A pochi giorni dai proclami dell’Assemblea generale, la Confidustria targata Carlo Bonomi riporta un autentico flop col fallimento della trattativa tra Federmeccanica-Assistal e i sindacati per il rinnovo del contratto nazionale di un milione e 400 mila lavoratori metalmeccanici. Dopo quasi 11 mesi e 13 incontri, il tavolo è saltato sulla questione salariale, tema sul quale le imprese non intendono fare che minime concessioni. Fim, Fiom e Uilm hanno proclamato lo stato di agitazione e il blocco delle flessibilità e degli straordinari; in alcune fabbriche vi sono già stati scioperi spontanei decisi dalle Rsu, in particolare in Piemonte. Ora partiranno le assemblee, per scegliere le forme di lotta da mettere in campo.
DA ANNI AL PALO. La richiesta sindacale è di un aumento in media di 156 euro; la controparte datoriale propone un contratto di garanzia con minimi contrattuali legati all’inflazione (Ipca), che corrisponde a un aumento di 40-42 euro nei prossimi tre anni. In più Federmeccanica mette sul piatto la disponibilità a definire insieme le misure più efficaci per diffondere i premi di risultato in ogni azienda metalmeccanica. Troppo poco per i sindacati, secondo cui “non è accettabile che i metalmeccanici abbiano i minimi salariali più bassi in Italia, con differenze fino a 400 euro lordi mensili, prendendo in otto anni, dal 2016 al 2024, aumenti salariali irrisori”.

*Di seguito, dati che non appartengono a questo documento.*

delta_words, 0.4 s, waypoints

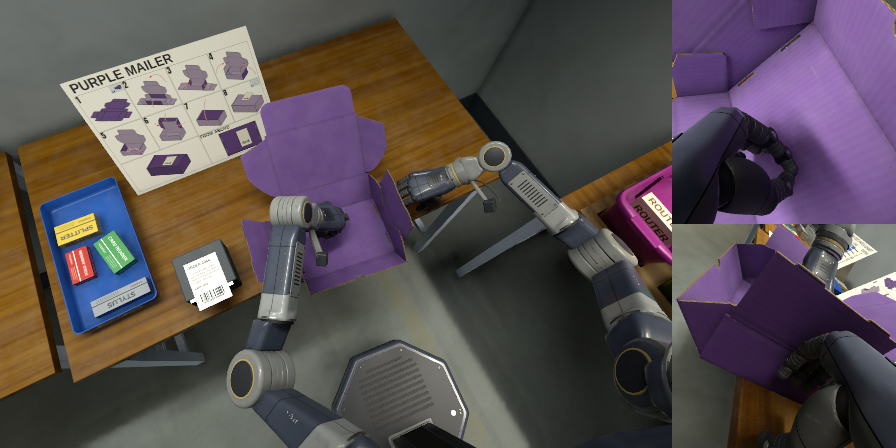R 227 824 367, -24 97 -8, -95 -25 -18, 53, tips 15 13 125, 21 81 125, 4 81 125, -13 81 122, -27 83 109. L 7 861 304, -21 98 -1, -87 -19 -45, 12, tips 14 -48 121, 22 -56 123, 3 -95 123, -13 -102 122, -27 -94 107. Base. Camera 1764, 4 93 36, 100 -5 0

Secondo Stefano Franchi, direttore generale di Federmeccanica, la posizione assunta è “coerente e pragmatica, figlia della realtà del momento”, quella cioè di una crisi pesantissima. Di tutt’altro tenore il giudizio espresso dei segretari generali di Fim, Fiom e Uilm, Alberto Benaglia, Francesca Re David e Rocco Palombella, che hanno addossato esplicitamente la responsabilità della rottura agli imprenditori, per aver interrotto il tavolo negoziale, non confermando i tre prossimi incontri peraltro già calendarizzati.